Sunday, February 1, 2009

Why Jeff Atwood is one of my programming heroes

There are a lot of high IQ's in this world, and a proportionately high number of them are in the programming field. But IQ isn't enough. An unfortunately high proportion of the smarties don't have high EQs when it comes to what we're actually trying to accomplish in this field. Jeff Atwood is one of those people whose blog I follow that really, really gets it. Here's a snippet from a podcast between him and Joel Spolsky, where he absolutely nails this concept right on the head.
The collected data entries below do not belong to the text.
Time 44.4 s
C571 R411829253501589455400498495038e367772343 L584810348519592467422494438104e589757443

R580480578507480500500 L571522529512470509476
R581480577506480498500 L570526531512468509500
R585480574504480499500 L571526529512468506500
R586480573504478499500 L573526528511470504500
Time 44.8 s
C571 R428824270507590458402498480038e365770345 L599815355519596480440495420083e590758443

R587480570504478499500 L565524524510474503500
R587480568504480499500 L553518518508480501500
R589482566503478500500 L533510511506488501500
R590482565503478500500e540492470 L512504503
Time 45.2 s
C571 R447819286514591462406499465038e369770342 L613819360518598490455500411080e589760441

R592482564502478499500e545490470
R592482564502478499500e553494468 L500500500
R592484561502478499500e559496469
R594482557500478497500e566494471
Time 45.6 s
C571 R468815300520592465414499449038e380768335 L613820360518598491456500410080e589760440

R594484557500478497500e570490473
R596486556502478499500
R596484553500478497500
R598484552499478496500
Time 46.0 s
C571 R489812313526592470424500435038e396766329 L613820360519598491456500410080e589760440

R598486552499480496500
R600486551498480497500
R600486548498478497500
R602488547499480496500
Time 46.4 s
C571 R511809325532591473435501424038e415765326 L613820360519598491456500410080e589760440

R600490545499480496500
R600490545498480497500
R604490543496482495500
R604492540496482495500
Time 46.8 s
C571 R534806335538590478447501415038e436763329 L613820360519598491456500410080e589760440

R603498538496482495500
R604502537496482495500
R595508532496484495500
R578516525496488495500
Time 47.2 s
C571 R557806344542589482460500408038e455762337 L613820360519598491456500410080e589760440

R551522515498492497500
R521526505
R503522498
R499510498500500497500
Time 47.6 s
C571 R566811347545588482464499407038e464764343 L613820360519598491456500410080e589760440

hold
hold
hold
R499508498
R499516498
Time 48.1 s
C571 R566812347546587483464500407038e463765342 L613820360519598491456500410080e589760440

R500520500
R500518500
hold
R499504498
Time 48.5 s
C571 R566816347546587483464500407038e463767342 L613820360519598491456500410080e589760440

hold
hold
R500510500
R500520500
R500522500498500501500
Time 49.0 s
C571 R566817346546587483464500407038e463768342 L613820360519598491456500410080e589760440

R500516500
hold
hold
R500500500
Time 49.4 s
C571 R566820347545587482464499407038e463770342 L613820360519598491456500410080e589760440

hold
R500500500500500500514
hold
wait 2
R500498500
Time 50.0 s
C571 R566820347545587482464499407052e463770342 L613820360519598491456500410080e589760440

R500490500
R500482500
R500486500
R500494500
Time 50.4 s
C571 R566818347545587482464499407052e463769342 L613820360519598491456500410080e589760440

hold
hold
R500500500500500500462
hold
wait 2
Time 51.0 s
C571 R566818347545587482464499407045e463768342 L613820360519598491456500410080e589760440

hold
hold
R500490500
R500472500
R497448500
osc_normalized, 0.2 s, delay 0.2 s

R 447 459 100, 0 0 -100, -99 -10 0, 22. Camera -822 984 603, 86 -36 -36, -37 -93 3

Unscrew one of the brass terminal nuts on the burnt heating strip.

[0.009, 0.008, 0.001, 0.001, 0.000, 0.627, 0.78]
The longer I think about this, the less I care about code hygiene issues (laughs). Because the unit of measure that really matters to me is, how quickly you can respond to real business needs with your code. And by that I mean, how well are you serving the people that are using your code. To me that's what it's all about. Anything that gets in the way of you fixing your code or improving your code in a way that your customers can appreciate, is a negative. If that means using Ruby, or having lots of unit tests: whatever's working for you: do that. But if it's getting in the way, if it becomes friction, like, "I'd love to have this great new feature but I'd have to have 1000 unit tests," that's a negative.

In my opinion, this is the difference between a journeyman programmer and a master. A journeyman has all the mechanical skills that a master has; he knows all the patterns and most of the anti-patterns. But what he lacks is the wisdom to know when to use them, and most importantly, when not to use them.

Maybe someday I'll be able to give Jeff a coke, and he'll smile and throw me a smelly old jersey he used during the project :)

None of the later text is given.